Publikacja: 20.03.2012 07:00

Mobilna telewizja odciąży sieci transmisji danych

Foto: ROL

- Zgadza się pan z prezesem TVN, że do chwili pełnego nasycenia rynku płatnej telewizji operatorzy mogą jeszcze pozyskać ok. 2 mln klientów?

Dominik Libicki, prezes zarządu Cyfrowego Polsatu

: - Moja ocena głębokości rynku jest

niezmienna od wielu lat. Rok temu mówiłem o ok. 1 mln nowych klientów, którzy mogą się jeszcze zdecydować na płatną telewizję. Dziś szacuję ten potencjał na niewiele ponad 0,5 miliona. Wydaje się, że operatorzy pozyskali łącznie w zeszłym roku ok. 360 tys. nowych abonentów. Dlatego przedefiniowaliśmy grupę docelową naszych usług.

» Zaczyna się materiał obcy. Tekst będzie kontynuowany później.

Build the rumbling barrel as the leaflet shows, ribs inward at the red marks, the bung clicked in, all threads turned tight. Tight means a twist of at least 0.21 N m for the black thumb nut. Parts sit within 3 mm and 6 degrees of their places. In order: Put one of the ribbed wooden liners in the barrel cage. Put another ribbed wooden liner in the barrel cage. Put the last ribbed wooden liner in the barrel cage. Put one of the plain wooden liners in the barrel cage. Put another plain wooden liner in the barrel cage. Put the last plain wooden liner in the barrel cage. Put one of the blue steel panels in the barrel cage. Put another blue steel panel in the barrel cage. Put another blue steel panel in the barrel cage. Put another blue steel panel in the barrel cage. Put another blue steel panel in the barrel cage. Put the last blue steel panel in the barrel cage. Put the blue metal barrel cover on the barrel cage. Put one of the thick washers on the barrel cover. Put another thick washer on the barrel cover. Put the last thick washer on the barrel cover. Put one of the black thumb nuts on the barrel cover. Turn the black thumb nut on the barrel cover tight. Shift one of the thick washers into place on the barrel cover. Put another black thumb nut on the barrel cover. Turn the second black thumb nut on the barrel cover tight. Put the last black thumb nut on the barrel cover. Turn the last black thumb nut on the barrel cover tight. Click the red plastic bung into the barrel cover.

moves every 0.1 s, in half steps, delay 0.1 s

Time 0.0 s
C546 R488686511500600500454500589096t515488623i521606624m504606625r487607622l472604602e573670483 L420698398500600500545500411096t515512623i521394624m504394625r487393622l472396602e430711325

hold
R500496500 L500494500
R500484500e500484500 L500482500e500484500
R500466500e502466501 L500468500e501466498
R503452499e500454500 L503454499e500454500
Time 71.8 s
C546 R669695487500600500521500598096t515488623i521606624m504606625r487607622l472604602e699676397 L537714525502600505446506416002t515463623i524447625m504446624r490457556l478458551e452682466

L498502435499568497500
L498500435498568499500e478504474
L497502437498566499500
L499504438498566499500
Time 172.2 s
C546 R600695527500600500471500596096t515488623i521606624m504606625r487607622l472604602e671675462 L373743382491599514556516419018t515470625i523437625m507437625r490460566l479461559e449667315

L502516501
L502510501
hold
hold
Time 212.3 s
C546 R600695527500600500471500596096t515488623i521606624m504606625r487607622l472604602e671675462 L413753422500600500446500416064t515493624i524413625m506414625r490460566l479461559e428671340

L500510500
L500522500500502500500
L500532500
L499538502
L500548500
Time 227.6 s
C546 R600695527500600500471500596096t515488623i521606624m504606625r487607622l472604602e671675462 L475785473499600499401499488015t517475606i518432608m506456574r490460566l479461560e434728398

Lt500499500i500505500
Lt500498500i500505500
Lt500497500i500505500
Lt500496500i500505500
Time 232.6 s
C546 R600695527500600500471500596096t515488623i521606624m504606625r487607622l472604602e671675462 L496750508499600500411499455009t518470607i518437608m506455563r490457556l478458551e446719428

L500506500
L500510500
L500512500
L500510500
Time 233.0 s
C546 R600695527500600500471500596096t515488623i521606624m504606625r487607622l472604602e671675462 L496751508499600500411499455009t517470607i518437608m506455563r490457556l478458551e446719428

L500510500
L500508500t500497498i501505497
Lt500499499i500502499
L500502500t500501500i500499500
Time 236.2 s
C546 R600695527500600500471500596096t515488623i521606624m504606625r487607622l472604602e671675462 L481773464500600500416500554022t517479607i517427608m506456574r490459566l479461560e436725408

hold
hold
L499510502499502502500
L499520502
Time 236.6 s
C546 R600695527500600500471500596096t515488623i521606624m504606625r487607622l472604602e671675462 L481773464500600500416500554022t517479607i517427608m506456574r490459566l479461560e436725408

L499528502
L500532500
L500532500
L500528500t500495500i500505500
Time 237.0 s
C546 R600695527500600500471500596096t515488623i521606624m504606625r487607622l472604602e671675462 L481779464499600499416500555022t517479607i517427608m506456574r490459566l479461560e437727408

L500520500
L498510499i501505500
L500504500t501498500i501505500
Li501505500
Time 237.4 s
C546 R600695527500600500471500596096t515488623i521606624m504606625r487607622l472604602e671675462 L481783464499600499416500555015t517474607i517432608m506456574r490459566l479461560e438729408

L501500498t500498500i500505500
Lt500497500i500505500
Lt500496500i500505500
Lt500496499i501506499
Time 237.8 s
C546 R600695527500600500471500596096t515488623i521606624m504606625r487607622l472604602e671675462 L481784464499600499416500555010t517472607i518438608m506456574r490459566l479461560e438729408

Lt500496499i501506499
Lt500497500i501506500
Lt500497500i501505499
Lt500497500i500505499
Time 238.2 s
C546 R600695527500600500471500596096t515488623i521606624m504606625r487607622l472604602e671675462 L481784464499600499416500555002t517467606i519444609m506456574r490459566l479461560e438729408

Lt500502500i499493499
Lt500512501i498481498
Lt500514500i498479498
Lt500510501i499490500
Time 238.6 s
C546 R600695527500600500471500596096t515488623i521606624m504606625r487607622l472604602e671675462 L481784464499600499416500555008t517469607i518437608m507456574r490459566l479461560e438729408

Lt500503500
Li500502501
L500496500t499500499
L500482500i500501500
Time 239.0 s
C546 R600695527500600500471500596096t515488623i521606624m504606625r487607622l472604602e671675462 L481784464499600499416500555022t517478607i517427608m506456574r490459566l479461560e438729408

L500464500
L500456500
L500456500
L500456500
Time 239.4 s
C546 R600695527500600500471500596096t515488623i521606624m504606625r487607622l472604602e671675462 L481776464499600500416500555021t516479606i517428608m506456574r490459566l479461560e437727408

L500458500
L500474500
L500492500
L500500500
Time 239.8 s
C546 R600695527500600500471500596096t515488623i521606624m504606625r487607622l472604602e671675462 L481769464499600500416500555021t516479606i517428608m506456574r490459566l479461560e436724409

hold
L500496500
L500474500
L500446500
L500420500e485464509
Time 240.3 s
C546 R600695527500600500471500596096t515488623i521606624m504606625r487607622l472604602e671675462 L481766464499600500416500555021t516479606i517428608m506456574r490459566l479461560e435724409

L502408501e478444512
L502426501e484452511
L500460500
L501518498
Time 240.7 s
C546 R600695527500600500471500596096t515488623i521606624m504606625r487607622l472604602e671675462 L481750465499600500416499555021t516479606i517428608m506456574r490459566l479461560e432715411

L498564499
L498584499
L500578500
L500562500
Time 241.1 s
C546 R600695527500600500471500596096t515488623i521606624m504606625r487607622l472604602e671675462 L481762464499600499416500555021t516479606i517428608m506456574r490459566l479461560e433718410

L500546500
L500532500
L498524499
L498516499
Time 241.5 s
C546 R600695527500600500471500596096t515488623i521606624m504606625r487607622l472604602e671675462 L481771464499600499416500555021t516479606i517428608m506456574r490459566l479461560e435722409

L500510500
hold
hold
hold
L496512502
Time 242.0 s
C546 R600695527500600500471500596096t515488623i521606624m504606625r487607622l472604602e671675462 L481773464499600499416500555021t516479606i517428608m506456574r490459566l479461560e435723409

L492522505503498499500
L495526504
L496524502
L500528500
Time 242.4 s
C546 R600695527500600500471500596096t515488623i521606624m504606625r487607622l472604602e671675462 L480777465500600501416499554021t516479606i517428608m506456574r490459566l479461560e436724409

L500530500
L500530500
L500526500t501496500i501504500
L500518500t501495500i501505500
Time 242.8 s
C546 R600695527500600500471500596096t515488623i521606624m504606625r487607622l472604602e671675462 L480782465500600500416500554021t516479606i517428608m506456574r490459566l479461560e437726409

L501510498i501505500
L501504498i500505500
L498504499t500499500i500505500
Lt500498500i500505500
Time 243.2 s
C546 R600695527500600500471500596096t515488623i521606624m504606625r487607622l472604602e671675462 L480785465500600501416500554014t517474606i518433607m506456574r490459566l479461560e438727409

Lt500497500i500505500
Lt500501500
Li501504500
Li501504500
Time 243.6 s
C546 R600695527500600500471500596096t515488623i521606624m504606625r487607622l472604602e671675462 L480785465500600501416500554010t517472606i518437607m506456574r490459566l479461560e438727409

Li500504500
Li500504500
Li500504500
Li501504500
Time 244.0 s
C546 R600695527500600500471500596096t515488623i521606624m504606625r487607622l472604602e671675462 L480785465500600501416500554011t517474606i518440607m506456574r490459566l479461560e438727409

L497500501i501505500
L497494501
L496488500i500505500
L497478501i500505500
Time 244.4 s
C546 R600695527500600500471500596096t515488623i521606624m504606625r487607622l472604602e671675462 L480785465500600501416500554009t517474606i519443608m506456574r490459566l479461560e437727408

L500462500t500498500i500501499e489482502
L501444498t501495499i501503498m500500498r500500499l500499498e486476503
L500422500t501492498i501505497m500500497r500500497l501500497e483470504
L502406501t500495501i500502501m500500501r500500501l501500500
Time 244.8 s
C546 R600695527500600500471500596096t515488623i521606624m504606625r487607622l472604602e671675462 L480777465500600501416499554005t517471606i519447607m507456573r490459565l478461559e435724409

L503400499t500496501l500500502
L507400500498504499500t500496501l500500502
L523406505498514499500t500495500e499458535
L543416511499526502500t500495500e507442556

Dziś wybór urządzeń, na które można dystrybuować treści telewizyjne jest znacznie szerszy niż jeszcze parę lat temu i nie zaliczają się do nich tylko telewizory. Mamy w Polsce 12,5 mln urządzeń przenośnych, w tym 7 mln smartfonów, 5 mln laptopów i 0,5 mln tabletów a ich liczba będzie rosła. To perspektywiczny, także dla usług telewizyjnych, segment rynku.

- Tak, ale badania wykazują, że użytkownicy smartfonów i tabletów łączą się z internetem relatywnie rzadko.

- Jakość usług transmisji danych oraz rynek treści dostępnych na smart fony, czy tablety dopiero się budują. Między innymi dzięki LTE. W miarę upływu czasu coraz więcej osób będzie korzystać ze smartfonów. Dziś nasycenie rynku wynosi ok. 20 proc. i nie jest to jeszcze produkt masowy. Biorąc jednak pod uwagę , że już prawie 40 proc. nowej sprzedaży telefonów stanowią właśnie te urządzenia, to znaczy, że zmiana będzie szybka.

- Co jeszcze może ograniczać oglądanie wideo z sieci na smartfonie, czy tablecie?

- Generalnie są trzy bariery: dostęp do urządzeń, dostęp do internetu i dostęp do treści. Rozwój wszystkich tych usług i produktów, albo już przekroczył punkt budowania masy krytycznej, albo właśnie się do niego zbliża. Internet posiada dzisiaj w Polsce 60 proc. gospodarstw domowych. Użytkownicy mają możliwość korzystania z najnowocześniejszych technologii i rozwiązań. Rośnie popyt na smartfony i tablety. Laptopy stanowią już 80 proc. sprzedaży wszystkich komputerów. Zmieniło się podejście do internetu, jako kanału dystrybucji treści, wśród wielkich wytwórni filmowych i właścicieli praw do wydarzeń sportowych. Serwisy wideo w sieci mają dzięki temu coraz lepszą zawartość. Procesy, które zachodzą teraz na rynku są nieodwracalne.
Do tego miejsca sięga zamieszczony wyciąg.